Compléments historiques :
Jusqu´au 19e siècle, le site de l´actuelle place La Rochefoucault-Liancourt constituait une partie du cours même de la Maine, parsemé d´îles et de prairies inondables. Plus large qu´aujourd´hui, la rivière coulait le long du mur de clôture de l´hôpital Saint-Jean, qui relevait de l´enceinte urbaine du 13e siècle, entre la tour de la Haute-Chaîne et la chaussée à moulins des Treilles. Face à l´hôpital et à l´actuelle Ecole des arts et métiers, deux îles, grande et petite (îles ou prés Saint-Jean), divisaient ponctuellement en deux bras la rivière, dont le cours réunifié en aval enserrait, avec le canal des Tanneries, la plus grande île de la ville et la seule habitée, l´île des Carmes.
Avec la construction du pont de la Haute-Chaîne, dans les années 1830, se pose naturellement la question de la régularisation du cours de la Maine, et donc de la viabilisation des grèves des deux rives. Des projets d´amplitude variable sont examinés. Un plan de l´ingénieur Adolphe Fourier de 1833 prévoit, côté Doutre, une solution minimale par un quai rejoignant la rue Beaurepaire, le long du canal des Tanneries réduit à un filet d´eau, les îles Saint-Jean destinées à disparaître par submersion. Un autre plan, daté de 1835, s´avère plus ambitieux : le quai devant englober la partie nord de l´île des Carmes, rattachée à la Doutre, en utilisant l´île Saint-Jean comme substrat ; le terrain ainsi obtenu devait permettre la création de nouveaux îlots d´habitation. Projets sans suite.

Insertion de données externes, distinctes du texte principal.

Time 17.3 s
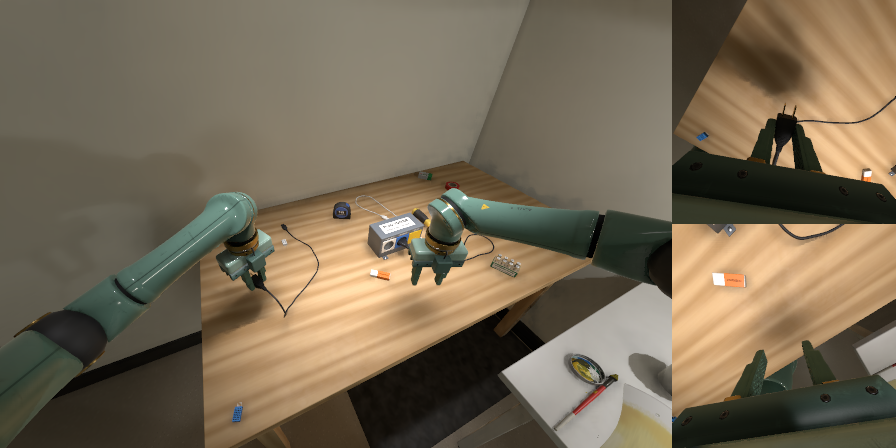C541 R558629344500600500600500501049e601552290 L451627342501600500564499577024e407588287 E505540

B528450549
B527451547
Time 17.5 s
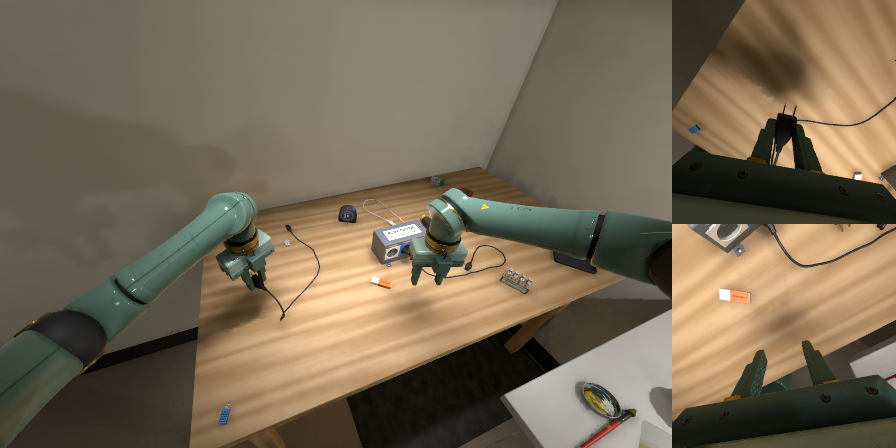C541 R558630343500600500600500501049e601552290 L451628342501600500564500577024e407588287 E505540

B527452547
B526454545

Les importantes inondations de 1856 remettent le sujet d´actualité : le comblement du canal des Tanneries, décidé en 1862, entraîne le rattachement de l´île des Carmes et la création des boulevards du Ronceray et Henri-Arnaud ; mais en amont la situation reste inchangée, en dépit des plans de ville édités dans ces années 1860-1880 figurant invariablement les projets de quais et de lotissements comme s´ils étaient acquis, voire réalisés. Les premiers travaux de remblaiement commencent en 1877 par la constitution d´un quai entre l´extrémité de l´île des Carmes et le pont de la Haute-Chaîne (futur quai Monge) sous l´égide des Ponts et Chaussées. Mais le comblement, à la charge de la Ville, tarde au point de transformer en boire le bras emprisonné de la Maine entre l´ancienne île Saint-Jean et la rive droite.

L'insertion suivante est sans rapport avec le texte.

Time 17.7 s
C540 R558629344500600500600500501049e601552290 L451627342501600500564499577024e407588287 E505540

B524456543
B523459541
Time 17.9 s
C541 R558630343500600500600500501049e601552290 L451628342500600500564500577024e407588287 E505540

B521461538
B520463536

Après quelques tensions entre l´Etat et la Ville sur la conduite des opérations, les travaux s´achèvent vers 1885. Délimité à l'ouest par la rue du Godet, le nouvel espace créé est divisé en trois parties : le grand terre-plein central entre le boulevard Arago et le quai Monge devient la place La Rochefoucault-Liancourt, du nom du fondateur des écoles des Arts et Métiers ; la partie triangulaire située entre le boulevard Arago et l´Ecole des Arts et Métiers prend le nom de place des Arts ; enfin, une esplanade d´une soixantaine de mètres de large sur cent mètres de long - avenue de l´Ecole des Arts - précède l´entrée monumentale de l´établissement. Des plantations d´arbres délimitent tous ces espaces. Quelques embellissements devant l´Ecole voient le jour, ainsi un kiosque à musique en 1892 (le second après celui du jardin du Mail) que devait accompagner, selon une délibération municipale, un square circulaire bordé d´acacias boules. Souvent détériorés, ceux-ci ont assurément disparu en 1924 quand la place des Arts est avalée par les extensions de l´Ecole.
Dès sa création, cet espace arboré en coeur de ville, vide de toute construction, répond à des besoins que les rares autres places d´Angers ne pouvaient satisfaire. Le quartier de la Doutre bénéficie de l´activité économique de ce nouveau champ de foire (1ère appellation) qui reçoit mensuellement le marché aux bestiaux, auparavant installé dans le quartier de Saint-Serge. Tout aussi rapidement, la place accueille toutes les manifestations de grande envergure spatiale : fêtes des Fleurs de 1894, festivités de toutes sortes, théâtre, musique, cirque, feux d´artifices, revues militaires, fêtes nationales du 14 Juillet, concours agricoles, congrès, jusqu´à des courses de taureaux et des arrivées du Tour de France ; la foire-exposition d´Angers s´y installe de 1936 à 1984, et la fête de Saint-Martin s´y déroule depuis 1964. Plus prosaïquement, la place La Rochefoucault rend un grand service quotidien aux habitants des deux rives, en assurant l´unique stationnement gratuit du centre ville.